TubeCrush Connected Intimacies

Funder

British Academy

Total value of project

£5,548.78

Project team

Duration of project

01/05/17 - 31/01/2019

Project overview

The TubeCrush as Connected Intimacies project aimed to explore the website TubeCrush, which allows people to take and share unsolicited images of attractive men on the London Underground. From this website, the project sought to study how such a practice is shaped by desire, digital culture, masculinity, and the urban space of the major financial city of London.

We enacted in a ‘mobile methodology’, following TubeCrush on and offline. The research conducted included a sustained analysis of the TubeCrush website, alongside Tube-based interviews with TubeCrush users and people who had been photographed and posted onto TubeCrush, and an interview with the TubeCrush founder. A significant amount of data was produced through the project featuring in The Daily Mail, which created substantial discussion in the comments section (2,400 comments). In addition, the project followed TubeCrush along lines of wider social issues, including: feminist activism and uses of public space (e.g. #manspreading); antifeminist sentiment and accounts of ‘reverse sexism’; concerns with privacy and non-consensual image capture; and emotion (especially desire) in large, urban and busy spaces. To conceptualize our understanding of TubeCrush, we theorized the creation of a ‘postfeminist intimate public’, where attractions to particular ideals of masculinity are shared as insider knowledge. Empirical evidence for this included material collected from the project website, where a dominant feature of the men appearing on TubeCrush is their adherence to normative notions of desirable masculinity, i.e. white, wealthy, abled bodied, and often either wearing a suit or on the way to the gym. The project has understood this in the context of both the problematizing of financial masculinities in the ‘era of austerity’, and the critique of ‘masculine strength’ by the feminist movement. Thus, the research we have conducted has suggested that TubeCrush neutralizes the politics of men’s image, especially through humor. A further line of inquiry in the project has been developed in line with current directions in human geography, especially given the interaction between digital culture, the on and offline and the urban space of the Tube for enabling the taking and sharing of non-consensual image capture.

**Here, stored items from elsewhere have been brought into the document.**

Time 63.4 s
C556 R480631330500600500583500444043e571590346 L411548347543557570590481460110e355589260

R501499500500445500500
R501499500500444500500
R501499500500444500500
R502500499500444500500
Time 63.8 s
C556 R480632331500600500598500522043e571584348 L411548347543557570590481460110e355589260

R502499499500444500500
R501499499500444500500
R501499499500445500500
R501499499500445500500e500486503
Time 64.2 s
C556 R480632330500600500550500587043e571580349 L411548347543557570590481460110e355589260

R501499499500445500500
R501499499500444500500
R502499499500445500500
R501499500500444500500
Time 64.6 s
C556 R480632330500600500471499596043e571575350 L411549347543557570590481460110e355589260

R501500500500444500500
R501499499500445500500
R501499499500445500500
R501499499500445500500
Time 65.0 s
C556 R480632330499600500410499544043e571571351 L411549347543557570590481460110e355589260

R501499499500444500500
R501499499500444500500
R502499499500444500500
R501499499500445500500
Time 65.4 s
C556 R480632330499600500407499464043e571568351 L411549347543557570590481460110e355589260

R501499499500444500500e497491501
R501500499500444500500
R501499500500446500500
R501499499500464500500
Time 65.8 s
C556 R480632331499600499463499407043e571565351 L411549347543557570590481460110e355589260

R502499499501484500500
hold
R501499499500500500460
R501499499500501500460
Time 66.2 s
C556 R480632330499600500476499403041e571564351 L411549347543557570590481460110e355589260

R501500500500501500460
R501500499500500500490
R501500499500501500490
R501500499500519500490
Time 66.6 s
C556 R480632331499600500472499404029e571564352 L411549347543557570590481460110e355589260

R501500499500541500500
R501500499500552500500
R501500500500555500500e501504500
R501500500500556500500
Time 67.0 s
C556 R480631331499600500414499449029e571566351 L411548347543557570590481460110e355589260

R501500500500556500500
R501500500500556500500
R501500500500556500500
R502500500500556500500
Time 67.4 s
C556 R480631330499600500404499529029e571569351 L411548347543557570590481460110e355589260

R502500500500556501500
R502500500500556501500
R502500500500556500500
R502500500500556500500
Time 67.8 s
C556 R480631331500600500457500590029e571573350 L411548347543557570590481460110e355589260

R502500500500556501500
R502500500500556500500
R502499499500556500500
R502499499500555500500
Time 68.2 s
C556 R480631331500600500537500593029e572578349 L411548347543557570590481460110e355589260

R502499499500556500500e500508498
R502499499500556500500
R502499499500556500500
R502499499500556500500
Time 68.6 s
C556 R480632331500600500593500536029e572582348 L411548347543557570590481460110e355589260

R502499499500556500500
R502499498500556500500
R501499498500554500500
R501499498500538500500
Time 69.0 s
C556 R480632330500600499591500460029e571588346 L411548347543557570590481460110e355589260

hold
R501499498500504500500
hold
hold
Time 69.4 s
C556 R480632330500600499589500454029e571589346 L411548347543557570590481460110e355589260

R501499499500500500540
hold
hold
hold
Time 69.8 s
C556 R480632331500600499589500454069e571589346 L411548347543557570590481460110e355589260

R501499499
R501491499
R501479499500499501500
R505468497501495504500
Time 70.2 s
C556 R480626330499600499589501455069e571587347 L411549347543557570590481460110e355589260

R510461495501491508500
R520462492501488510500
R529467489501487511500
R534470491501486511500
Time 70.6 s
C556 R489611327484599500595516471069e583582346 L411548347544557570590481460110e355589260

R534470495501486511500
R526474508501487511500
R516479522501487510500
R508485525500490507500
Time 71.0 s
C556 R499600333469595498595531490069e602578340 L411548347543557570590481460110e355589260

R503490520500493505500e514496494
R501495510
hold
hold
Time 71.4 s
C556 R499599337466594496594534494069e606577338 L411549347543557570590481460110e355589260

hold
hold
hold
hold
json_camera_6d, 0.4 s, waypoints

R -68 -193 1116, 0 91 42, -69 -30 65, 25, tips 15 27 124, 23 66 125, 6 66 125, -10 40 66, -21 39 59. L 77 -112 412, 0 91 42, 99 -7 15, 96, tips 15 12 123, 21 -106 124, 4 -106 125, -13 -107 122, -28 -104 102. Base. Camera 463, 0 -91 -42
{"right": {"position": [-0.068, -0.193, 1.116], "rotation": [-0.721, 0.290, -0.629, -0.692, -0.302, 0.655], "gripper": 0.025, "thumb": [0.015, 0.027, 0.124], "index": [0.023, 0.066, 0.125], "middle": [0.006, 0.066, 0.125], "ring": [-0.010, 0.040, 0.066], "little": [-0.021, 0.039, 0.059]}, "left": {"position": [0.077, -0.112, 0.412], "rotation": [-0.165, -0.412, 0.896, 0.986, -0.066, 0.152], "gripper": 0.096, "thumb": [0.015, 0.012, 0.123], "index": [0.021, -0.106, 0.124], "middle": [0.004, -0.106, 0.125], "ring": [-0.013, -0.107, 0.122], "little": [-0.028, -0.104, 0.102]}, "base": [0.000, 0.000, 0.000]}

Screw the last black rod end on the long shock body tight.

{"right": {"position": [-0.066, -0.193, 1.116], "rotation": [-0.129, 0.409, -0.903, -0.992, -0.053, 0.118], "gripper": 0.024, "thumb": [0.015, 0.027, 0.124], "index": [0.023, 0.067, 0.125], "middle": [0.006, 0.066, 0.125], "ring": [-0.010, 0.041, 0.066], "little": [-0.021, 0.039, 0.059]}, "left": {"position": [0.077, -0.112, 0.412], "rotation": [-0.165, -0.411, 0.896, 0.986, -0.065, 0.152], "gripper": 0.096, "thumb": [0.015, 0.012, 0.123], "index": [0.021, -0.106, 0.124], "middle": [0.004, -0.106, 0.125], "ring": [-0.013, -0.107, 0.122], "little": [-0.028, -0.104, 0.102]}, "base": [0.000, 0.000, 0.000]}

The project concluded with an end of award event, where different lines of inquiry in the TubeCrush project were tied to other academic research to create a wider network of ideas. The end of award event included research on: social media and selfies; the mobile phone as an object of comfort; nomadic methodology; and research on women’s experience of advertising in public space (including on the Tube). In addition, the event incorporated two workshops: 1) Lego Serious Play, with models on gendered experiences in public space, and 2) an open café discussion on future research directions/collaborations.